Debbie Dionne, 66, of Topsham said her 38-year-old daughter lives in a group home, and she lives in fear that the home will close. Her daughter, Kate Riordan, has cerebral palsy, needs a walker to move around and is nonverbal. Having her back home again when they are approaching their senior years would be extremely difficult, Dionne said.

“I don’t know what we would do,” Dionne said. “These supports are so crucial.”

At Spindleworks, clients can choose from an array of arts and crafts, including painting, building, pottery, sculpture and designing and making clothes. Spindleworks’ rooms and hallways are adorned with numerous works of art done by the clients. Much of the artwork is sold, and the clients earn money from each sale.

Grace McKenna takes her watercolor paintings to a drying rack before closing time at Spindleworks.
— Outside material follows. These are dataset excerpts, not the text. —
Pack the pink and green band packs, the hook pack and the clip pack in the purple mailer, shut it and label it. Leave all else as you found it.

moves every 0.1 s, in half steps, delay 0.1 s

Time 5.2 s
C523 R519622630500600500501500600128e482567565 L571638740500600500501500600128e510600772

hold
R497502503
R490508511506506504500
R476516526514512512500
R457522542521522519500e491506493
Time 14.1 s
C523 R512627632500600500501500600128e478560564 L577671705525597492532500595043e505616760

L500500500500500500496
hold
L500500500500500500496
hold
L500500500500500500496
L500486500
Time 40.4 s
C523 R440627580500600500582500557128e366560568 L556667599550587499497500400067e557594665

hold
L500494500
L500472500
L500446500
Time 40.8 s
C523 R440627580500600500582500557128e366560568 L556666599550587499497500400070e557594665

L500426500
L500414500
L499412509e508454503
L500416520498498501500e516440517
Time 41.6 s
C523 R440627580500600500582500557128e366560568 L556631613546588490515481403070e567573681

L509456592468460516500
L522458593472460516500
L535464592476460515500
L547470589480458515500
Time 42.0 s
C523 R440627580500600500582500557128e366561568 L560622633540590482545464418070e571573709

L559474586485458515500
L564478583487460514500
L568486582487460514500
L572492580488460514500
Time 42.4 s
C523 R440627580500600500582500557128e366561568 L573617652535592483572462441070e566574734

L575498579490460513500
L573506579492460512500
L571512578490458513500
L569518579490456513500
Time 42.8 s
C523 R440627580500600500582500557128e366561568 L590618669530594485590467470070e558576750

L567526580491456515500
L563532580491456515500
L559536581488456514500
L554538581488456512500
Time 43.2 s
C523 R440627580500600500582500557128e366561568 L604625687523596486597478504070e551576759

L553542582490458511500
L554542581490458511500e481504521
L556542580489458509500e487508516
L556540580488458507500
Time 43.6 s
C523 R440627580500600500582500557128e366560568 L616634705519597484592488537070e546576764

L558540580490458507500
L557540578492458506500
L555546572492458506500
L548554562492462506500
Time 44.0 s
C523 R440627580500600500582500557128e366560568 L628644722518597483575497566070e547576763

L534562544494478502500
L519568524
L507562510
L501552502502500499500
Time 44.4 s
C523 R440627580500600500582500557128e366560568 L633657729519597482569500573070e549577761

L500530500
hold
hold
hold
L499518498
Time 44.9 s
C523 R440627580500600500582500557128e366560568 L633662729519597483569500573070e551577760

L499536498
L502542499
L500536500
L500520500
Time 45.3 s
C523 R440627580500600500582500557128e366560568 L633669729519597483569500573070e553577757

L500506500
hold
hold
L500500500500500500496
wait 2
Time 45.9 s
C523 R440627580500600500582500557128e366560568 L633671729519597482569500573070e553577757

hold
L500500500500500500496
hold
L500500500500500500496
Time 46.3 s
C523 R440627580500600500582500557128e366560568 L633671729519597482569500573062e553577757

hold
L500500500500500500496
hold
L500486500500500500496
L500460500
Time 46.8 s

“This is like home for many people,” said Brian Braley, associate director at the Independence Association, which operates Spindleworks. Braley said while they receive funding from a variety of sources, without a reimbursement rate increase, they will have difficulty attracting qualified employees. He said having quality programs for adults with intellectual disabilities is a “civil rights issue.”

It’s a similar story at the Morrison Center in Scarborough, which operates 10-15 group homes.

Advertisement

Mark Ryder, executive director at the Morrison Center, said the organization has no plans to close group homes, but the rate reductions will just make operating more difficult.

“We are definitely going to be financially stressed. We already struggle to find staffing, to fill shifts,” he said.

Lidia Woofenden said if the lawmakers only listened to the facts, they would help her and her friends have a better life.

“I hope they get their act together,” she said.